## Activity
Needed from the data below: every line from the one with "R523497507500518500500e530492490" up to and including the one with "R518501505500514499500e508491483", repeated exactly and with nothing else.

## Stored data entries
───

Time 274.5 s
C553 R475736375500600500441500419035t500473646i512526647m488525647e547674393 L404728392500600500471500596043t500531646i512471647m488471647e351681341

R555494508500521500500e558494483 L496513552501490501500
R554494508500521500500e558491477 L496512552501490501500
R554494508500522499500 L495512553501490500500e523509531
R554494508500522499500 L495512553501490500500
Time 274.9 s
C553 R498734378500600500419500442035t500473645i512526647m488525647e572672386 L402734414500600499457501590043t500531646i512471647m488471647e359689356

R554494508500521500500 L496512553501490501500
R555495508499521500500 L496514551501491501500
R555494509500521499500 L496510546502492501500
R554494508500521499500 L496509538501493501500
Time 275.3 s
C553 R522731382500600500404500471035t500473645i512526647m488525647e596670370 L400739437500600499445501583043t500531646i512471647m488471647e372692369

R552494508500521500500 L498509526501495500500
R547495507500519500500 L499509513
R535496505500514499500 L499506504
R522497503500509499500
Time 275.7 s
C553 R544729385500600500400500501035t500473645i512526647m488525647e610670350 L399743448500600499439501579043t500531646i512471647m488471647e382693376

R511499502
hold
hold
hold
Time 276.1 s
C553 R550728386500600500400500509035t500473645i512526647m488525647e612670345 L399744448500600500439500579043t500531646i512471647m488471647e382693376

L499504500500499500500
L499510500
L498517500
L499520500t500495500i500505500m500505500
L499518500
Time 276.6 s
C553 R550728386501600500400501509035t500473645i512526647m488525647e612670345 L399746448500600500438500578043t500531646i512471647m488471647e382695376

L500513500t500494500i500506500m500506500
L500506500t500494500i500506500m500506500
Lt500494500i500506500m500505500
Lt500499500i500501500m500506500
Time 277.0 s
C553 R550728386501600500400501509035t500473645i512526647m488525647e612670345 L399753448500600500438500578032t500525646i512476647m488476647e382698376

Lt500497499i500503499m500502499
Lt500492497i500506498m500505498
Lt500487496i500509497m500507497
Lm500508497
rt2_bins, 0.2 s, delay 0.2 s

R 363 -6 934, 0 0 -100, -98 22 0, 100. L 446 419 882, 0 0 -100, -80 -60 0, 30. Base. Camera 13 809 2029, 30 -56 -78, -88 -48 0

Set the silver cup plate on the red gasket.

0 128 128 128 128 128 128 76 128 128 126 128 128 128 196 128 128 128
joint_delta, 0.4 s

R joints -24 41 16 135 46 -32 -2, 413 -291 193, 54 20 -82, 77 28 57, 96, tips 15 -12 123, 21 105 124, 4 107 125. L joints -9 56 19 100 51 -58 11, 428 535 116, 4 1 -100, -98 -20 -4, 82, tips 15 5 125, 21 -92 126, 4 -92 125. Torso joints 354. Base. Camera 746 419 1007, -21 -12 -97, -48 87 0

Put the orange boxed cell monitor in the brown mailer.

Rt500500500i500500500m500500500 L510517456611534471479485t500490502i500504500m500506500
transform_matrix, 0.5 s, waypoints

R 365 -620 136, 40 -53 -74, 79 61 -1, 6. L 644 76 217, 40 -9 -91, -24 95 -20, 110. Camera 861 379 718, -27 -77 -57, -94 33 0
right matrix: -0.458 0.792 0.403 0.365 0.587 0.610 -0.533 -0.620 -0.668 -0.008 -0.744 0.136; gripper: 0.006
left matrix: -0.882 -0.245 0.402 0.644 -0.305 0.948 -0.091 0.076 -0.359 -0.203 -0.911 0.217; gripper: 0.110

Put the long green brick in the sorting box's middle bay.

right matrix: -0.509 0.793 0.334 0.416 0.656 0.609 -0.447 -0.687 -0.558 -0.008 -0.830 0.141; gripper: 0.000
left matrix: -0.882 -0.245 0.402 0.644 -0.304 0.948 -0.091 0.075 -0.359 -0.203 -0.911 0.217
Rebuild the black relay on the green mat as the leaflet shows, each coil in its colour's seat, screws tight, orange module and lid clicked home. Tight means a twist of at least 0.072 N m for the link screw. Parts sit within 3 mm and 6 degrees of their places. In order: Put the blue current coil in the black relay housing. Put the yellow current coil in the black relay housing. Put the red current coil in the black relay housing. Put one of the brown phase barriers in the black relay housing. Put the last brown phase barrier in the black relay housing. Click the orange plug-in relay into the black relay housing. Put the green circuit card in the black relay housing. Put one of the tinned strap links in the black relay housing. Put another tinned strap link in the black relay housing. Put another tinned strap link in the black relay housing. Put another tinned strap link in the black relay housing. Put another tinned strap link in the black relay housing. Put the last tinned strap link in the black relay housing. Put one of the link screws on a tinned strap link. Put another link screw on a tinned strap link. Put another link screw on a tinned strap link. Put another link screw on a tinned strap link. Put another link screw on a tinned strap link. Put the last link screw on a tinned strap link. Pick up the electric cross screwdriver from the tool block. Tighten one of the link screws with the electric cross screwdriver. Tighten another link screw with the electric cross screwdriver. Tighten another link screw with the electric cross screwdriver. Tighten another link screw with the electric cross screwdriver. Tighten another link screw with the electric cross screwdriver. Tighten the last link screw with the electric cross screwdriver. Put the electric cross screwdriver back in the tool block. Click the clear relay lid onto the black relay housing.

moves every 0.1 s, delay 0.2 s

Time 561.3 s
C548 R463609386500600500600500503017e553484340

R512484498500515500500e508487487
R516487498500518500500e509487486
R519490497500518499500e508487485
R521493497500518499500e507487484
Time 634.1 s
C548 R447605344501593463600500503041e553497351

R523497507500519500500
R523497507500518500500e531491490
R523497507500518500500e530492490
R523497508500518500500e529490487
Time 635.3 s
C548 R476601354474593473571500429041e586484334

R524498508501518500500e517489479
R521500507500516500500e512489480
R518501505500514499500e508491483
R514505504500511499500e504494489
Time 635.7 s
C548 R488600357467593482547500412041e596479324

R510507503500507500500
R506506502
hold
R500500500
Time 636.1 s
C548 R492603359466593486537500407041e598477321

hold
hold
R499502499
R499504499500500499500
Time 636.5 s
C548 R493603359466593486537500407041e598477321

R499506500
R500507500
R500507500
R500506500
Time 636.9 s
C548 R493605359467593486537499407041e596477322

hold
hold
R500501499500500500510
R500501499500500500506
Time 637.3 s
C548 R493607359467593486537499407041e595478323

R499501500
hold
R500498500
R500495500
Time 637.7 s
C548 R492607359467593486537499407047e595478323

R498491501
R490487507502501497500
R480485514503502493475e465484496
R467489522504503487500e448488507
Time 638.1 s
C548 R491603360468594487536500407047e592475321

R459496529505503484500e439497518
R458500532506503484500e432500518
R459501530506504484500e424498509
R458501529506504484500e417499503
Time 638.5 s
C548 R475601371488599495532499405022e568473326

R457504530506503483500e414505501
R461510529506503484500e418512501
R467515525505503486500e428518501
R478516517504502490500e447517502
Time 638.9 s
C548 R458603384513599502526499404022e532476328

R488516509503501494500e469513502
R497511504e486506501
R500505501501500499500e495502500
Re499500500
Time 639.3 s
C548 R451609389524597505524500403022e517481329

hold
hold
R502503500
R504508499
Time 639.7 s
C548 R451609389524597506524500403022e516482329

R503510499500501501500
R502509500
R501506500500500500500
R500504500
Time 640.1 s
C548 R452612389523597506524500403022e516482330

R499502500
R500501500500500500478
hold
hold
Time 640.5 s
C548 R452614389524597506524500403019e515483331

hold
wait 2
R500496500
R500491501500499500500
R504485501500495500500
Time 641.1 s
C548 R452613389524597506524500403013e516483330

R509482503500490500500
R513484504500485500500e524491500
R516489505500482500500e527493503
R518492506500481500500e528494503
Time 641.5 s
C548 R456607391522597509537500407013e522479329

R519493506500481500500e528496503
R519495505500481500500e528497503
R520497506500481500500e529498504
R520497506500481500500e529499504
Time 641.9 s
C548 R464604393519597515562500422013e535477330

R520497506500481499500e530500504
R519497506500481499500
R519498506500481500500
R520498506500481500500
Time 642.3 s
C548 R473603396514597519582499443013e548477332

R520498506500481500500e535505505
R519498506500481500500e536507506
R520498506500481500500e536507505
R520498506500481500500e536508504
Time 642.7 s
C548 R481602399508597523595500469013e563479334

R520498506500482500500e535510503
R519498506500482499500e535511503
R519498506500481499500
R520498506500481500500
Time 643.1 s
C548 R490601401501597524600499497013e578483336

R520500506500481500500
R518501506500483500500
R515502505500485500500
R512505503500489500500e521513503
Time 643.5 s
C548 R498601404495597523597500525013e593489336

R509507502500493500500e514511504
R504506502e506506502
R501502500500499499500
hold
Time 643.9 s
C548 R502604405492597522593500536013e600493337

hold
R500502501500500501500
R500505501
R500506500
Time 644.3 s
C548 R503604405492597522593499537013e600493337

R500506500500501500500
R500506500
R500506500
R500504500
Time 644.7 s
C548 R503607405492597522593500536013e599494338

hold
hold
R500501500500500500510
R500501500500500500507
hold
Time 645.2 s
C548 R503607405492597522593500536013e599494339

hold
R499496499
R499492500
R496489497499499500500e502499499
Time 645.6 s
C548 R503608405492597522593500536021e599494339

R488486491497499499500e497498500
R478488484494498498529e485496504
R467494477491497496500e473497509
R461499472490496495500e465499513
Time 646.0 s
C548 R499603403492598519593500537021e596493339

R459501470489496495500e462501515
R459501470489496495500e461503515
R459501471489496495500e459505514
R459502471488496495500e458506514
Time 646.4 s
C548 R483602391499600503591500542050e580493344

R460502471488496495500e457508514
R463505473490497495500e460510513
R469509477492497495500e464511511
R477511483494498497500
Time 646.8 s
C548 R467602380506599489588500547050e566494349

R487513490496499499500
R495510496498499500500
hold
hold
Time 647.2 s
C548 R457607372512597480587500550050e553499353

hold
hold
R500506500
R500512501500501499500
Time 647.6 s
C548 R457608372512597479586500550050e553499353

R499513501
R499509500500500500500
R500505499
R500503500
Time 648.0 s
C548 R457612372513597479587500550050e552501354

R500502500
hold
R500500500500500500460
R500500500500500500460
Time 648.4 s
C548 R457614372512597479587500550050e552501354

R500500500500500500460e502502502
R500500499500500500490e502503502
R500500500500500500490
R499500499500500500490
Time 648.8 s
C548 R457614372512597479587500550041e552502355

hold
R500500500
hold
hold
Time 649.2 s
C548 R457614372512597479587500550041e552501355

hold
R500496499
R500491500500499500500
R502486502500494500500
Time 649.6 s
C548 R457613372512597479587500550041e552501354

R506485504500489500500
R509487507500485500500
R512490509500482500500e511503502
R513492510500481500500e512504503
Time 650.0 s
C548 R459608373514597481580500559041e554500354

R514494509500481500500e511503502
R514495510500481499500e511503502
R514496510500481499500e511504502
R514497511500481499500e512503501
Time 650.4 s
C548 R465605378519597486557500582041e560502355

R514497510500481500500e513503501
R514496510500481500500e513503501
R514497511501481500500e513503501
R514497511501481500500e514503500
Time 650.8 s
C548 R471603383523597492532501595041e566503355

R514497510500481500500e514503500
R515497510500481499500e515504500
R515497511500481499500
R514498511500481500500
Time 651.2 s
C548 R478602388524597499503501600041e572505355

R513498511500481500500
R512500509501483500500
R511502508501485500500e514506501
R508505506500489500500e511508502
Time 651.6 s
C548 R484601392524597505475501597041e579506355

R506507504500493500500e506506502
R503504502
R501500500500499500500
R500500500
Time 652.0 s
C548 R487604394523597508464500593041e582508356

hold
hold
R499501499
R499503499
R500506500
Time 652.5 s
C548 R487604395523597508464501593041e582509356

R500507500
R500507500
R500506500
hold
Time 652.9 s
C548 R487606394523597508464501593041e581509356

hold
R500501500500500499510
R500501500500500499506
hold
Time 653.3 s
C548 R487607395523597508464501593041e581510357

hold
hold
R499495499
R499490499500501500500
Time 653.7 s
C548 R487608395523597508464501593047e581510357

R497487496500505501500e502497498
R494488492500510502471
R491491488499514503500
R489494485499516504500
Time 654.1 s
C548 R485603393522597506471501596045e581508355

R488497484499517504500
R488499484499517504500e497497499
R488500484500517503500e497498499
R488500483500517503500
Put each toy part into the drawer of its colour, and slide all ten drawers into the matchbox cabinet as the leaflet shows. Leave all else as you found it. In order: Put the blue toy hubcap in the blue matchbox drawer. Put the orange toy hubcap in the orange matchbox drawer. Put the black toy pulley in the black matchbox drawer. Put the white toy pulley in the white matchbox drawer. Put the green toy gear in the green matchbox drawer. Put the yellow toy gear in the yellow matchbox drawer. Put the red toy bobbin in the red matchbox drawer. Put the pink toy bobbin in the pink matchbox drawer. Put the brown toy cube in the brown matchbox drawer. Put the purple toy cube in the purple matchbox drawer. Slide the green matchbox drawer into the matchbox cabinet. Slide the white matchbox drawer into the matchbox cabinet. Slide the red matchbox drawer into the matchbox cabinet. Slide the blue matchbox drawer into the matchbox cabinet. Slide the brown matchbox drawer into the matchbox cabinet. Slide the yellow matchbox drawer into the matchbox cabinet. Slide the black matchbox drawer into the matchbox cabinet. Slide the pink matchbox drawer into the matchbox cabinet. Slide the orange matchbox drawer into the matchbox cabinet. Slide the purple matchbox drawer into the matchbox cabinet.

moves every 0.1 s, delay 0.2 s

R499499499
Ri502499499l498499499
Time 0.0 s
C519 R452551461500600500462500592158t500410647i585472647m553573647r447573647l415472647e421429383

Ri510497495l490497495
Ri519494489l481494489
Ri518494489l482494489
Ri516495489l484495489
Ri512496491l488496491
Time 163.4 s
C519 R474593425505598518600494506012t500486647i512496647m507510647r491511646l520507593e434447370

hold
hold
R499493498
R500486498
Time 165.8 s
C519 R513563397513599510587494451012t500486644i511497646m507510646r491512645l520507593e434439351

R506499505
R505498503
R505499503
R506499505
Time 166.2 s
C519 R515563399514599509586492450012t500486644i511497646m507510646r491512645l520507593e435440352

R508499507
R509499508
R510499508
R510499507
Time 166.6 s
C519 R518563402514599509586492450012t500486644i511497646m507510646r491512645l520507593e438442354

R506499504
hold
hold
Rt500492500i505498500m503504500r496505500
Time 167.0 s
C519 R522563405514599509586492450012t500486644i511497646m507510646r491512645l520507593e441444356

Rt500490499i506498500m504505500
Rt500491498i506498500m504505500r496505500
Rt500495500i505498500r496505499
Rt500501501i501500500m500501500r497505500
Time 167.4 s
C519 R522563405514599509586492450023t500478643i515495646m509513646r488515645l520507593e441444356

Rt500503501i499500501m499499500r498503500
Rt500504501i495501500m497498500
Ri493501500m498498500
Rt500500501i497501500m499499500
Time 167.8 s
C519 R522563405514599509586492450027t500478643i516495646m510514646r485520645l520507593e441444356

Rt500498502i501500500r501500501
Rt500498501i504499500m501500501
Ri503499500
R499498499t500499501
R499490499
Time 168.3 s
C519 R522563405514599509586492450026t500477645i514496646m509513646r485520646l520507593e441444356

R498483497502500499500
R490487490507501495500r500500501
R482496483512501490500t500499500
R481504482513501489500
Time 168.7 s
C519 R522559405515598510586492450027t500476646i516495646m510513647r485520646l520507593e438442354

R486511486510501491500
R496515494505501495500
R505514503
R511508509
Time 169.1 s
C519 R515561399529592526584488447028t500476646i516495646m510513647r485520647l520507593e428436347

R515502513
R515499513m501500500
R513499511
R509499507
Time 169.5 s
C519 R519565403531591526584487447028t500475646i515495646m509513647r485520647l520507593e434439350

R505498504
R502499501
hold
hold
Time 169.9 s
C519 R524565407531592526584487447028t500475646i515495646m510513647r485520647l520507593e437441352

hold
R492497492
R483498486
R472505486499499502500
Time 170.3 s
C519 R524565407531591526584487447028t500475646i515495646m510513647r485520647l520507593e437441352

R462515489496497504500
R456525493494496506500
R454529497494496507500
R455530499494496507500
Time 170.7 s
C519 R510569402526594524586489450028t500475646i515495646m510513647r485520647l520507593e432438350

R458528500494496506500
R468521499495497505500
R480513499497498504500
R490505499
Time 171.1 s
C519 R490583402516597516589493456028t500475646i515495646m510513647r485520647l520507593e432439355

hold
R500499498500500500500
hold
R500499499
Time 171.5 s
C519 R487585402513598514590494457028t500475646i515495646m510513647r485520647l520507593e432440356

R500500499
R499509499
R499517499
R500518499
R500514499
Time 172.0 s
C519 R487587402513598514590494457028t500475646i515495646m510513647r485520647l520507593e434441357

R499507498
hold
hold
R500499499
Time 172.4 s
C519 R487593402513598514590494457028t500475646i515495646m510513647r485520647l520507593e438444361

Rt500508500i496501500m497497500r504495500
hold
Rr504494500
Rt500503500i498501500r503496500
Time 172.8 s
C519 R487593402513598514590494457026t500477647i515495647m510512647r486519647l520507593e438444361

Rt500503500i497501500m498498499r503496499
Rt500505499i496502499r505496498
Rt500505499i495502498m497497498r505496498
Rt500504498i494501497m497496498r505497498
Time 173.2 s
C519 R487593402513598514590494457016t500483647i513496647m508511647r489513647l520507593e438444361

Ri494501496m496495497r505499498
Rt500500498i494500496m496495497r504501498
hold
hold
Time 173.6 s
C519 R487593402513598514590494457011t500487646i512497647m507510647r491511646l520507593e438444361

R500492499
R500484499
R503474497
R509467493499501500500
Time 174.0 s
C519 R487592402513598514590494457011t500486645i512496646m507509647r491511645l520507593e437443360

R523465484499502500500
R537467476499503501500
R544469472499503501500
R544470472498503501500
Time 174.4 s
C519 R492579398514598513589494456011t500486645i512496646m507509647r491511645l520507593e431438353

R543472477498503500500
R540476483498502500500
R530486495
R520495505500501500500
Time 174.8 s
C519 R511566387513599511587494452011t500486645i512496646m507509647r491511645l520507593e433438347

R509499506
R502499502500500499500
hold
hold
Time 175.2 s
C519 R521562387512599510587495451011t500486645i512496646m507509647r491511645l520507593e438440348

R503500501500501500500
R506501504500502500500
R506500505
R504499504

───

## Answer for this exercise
R523497507500518500500e530492490
R523497508500518500500e529490487
Time 635.3 s
C548 R476601354474593473571500429041e586484334

R524498508501518500500e517489479
R521500507500516500500e512489480
R518501505500514499500e508491483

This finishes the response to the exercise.